The Curvy Model

Hi I'm Mandy!
Click ^ for my modeling page!

I am an aspiring plus-size model trying to make it big in the Fashion world. I love Crystal Renn, photography, fashion, being myself, and making new friends. Let's be friends. :)

mandy(at)thecurvymodel(dot)com

Posts tagged love

Hilary (nosauce.tumblr.com)

Hilary (nosauce.tumblr.com)

Annissa (bargainfatshionista.blogspot)

Annissa (bargainfatshionista.blogspot)

Ranae (renaenae.tumblr.com)

Ranae (renaenae.tumblr.com)

Ashley (Name is too long, click below)

Ashley (Name is too long, click below)

Annie (annieelainey.tumblr.com)

Annie (annieelainey.tumblr.com)

PRETTY PRETTY PICTURES FINALLY HERE! Party Edition:

Hilary: Attached is a photo of my husband and I at a wedding a few weeks ago. There is something about getting dressed up - since you don’t do it all that often - that makes you feel beautiful and elegant. This dress I am wearing reminds me of the ocean, and always makes me feel pretty and glamorous.

Annissa: This is me on the beach while camping. It was a moment of happiness and confidence and for some reason I wanted to be vain and take a photo of myself. Not just any part of myself, but the dreaded lower half. You know, the part of the body that strikes fear deep into my fat girl soul. And from below! I ended up really liking this photo, mostly because it’s breaking all the rules. There’s something empowering about being a headless fatty sometimes and there’s something very beautiful about how off-kilter and unkempt I look.

Renae: I’m on the right in this picture. It makes me happy whenever I stumble upon it because it reminds me of a great night at my friends party, she is on the left. All my friends were there and we were all dressed up and smiling the whole night. Plus, I love that dress.
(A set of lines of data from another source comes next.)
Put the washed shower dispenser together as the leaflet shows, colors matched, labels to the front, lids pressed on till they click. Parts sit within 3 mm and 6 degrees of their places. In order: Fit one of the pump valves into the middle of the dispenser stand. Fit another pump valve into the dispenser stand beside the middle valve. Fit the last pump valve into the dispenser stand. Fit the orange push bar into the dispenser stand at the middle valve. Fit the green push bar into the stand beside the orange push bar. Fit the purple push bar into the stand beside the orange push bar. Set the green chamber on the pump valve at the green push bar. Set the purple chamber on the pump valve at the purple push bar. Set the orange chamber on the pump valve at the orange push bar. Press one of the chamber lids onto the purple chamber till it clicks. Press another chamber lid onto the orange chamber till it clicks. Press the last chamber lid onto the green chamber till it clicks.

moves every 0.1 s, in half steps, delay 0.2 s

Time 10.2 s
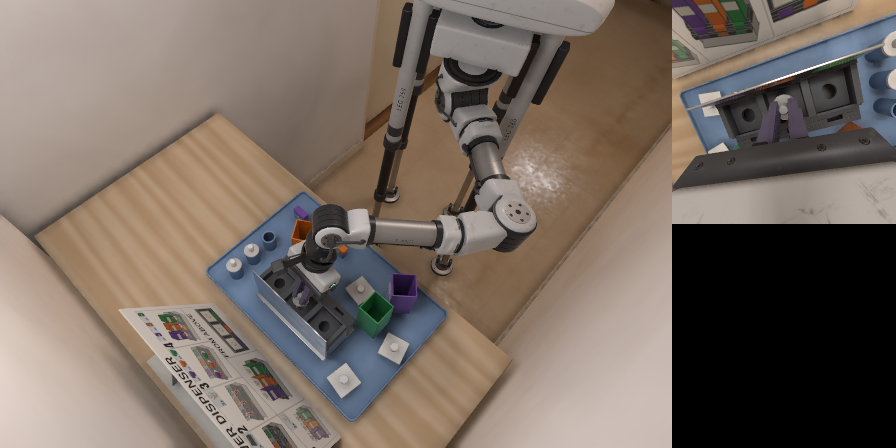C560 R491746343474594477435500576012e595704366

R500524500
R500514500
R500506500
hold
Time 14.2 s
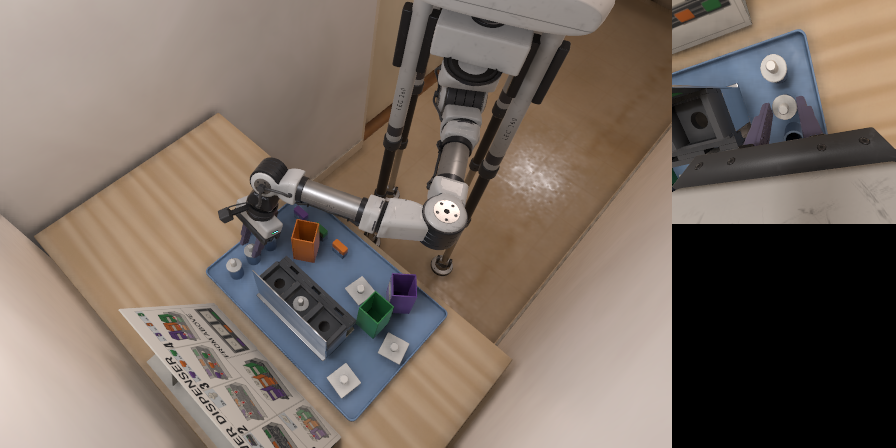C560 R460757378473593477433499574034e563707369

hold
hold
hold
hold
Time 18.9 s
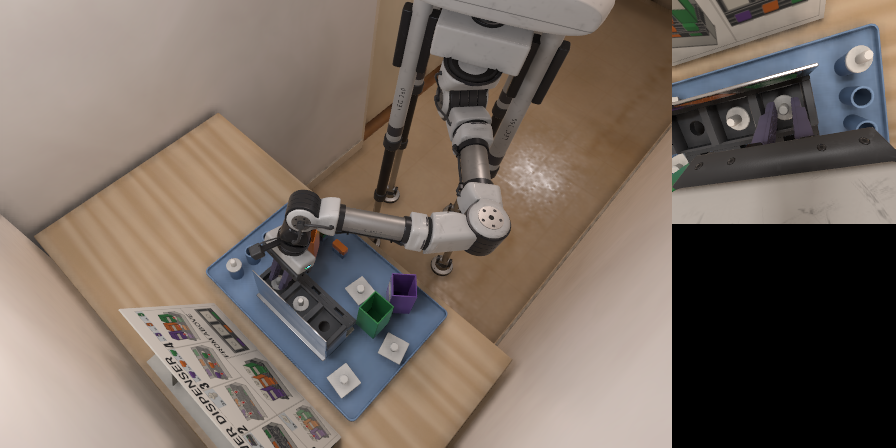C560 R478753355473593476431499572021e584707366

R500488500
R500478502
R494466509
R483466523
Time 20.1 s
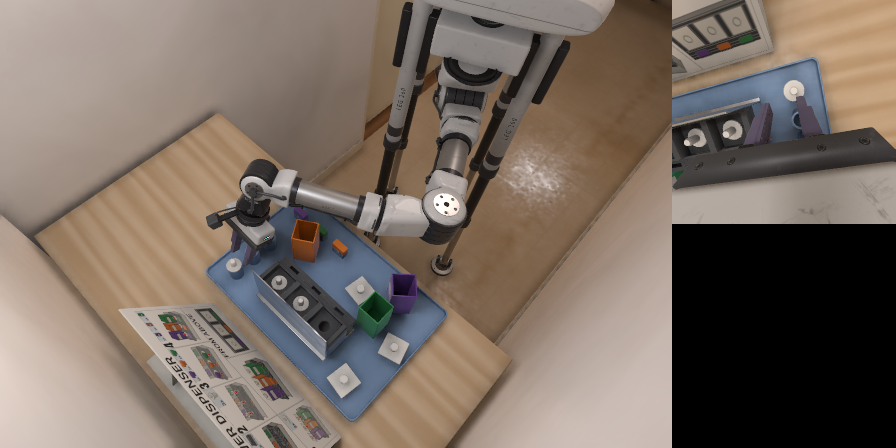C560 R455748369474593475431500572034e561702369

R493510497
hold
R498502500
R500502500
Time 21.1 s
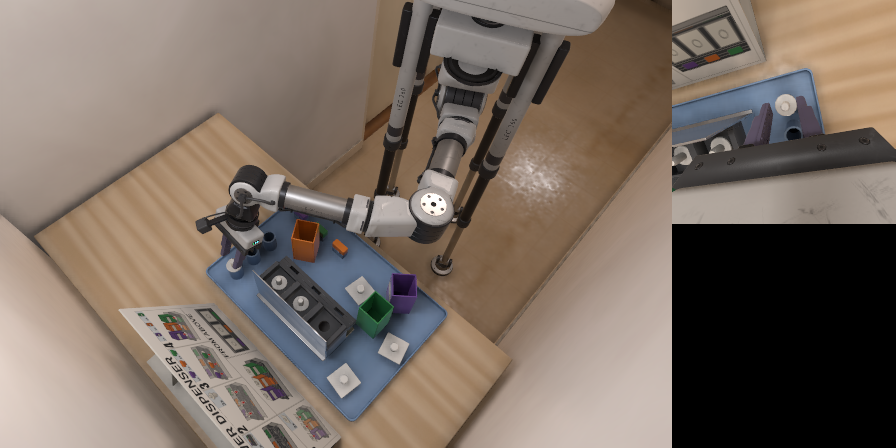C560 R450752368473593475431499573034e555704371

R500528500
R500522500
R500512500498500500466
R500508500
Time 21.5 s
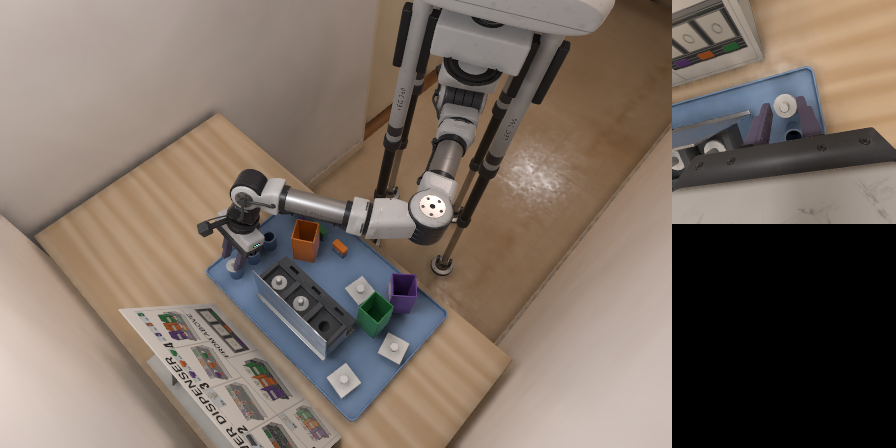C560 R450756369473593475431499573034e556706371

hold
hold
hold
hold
Ashley: Even though most of my face is cut off it really shows a time where I am completely myself. It’s just me and my best friend being totally ourselves together and giggling over the dumbest thing while drinking wine that came from a box. Every time I look at this picture I remember how happy I was in that moment and how happy my best friend makes me and I can’t wait till she comes home (from Europe where she has been living for the past few years). I don’t care that I have multiple chins or that she is making a weird face—this picture to me is perfection!
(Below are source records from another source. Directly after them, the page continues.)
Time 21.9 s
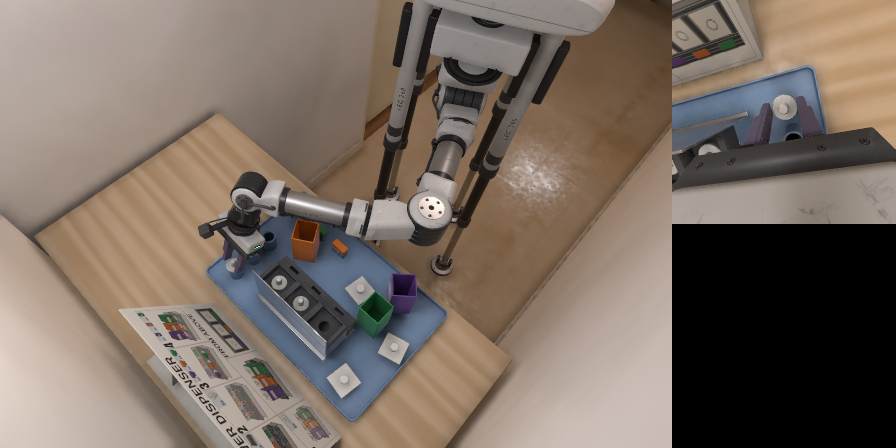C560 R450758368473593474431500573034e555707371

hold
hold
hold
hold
Annie: Though blurry, this was a candid from a shoot about a month after I moved out of an unhealthy relationship, back in with my family. Struggling to see myself as I really was, and this was my first glance :) Finally started to believe I was beautiful, that I was worth more than what other led me to believe. I feel more confident and more in my skin as each day passes. but this was the start, a fun photo shoot with good friends.
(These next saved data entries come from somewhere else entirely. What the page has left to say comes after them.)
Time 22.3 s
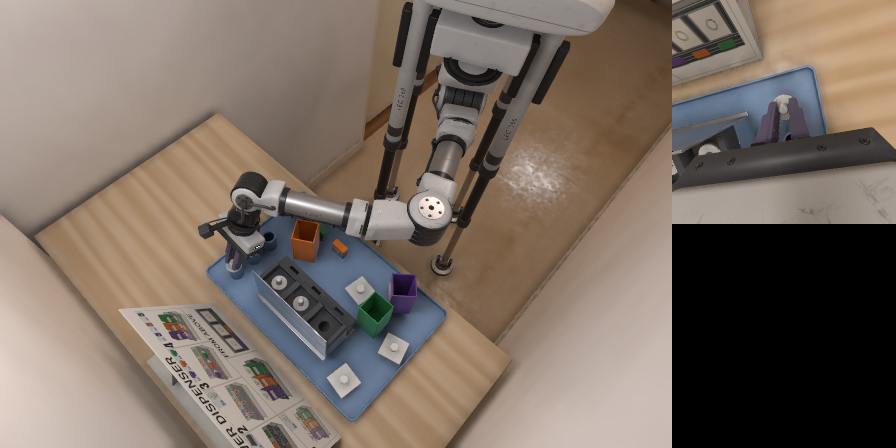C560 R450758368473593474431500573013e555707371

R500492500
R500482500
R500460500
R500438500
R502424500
You are all beautiful! <3 Thank you so much for your pretty pretty pictures!! :D Have an awesome hump day! :}

Exploring the Woods, and Myself

My boyfriend and I went walking in a park this week. I was really cranky after class, so this walk really helped calm me down. But I have been thinking more about my blog. I started my blog by the name of the “Curvy Peacock” I still love that name, but then I got the name “Curvy Couture”! Which is what most of you know me by- The rest of you know me as “The Curvy Model”. Nevertheless, I am Mandy. :) Sorry I change my blog name so much, I just can’t decide what I want. If you have been following me for a while, you know how indecisive I am… haha

The more I think about my blog the more I realize: THIS BLOG IS FOR ME! This blog defines me as a person, in a sense. Of course I care so, soooo much about all of my amazing followers. But my problem is all I think about is what I can post to make you all happy! It stresses me out! So I will continue to do inspiration photos and fun stuff like that, but I will be doing more outfit photos. Just things that fancy me. :) I love pictures, so expect more pictures like these!! :)

Hopefully I can find a medium to please all of you too! You guys are the reason my blog has readers/followers. I could write a novel on how much I love you guys. The e-mails that make me tear up, the replies, and the amount of ppl who visit my blog! You all ROCK my socks off.

My boyfriend has become my photographer for outfit posts, and we are using my camera. :) I feel bad that I am so picky, I make him take so many pics. But his eye is so different than mine. Which makes it interesting.

I thought he deserved a little something after helping me take outfit photos. :}

Top- (really a dress, but I’m too tall) ModCloth!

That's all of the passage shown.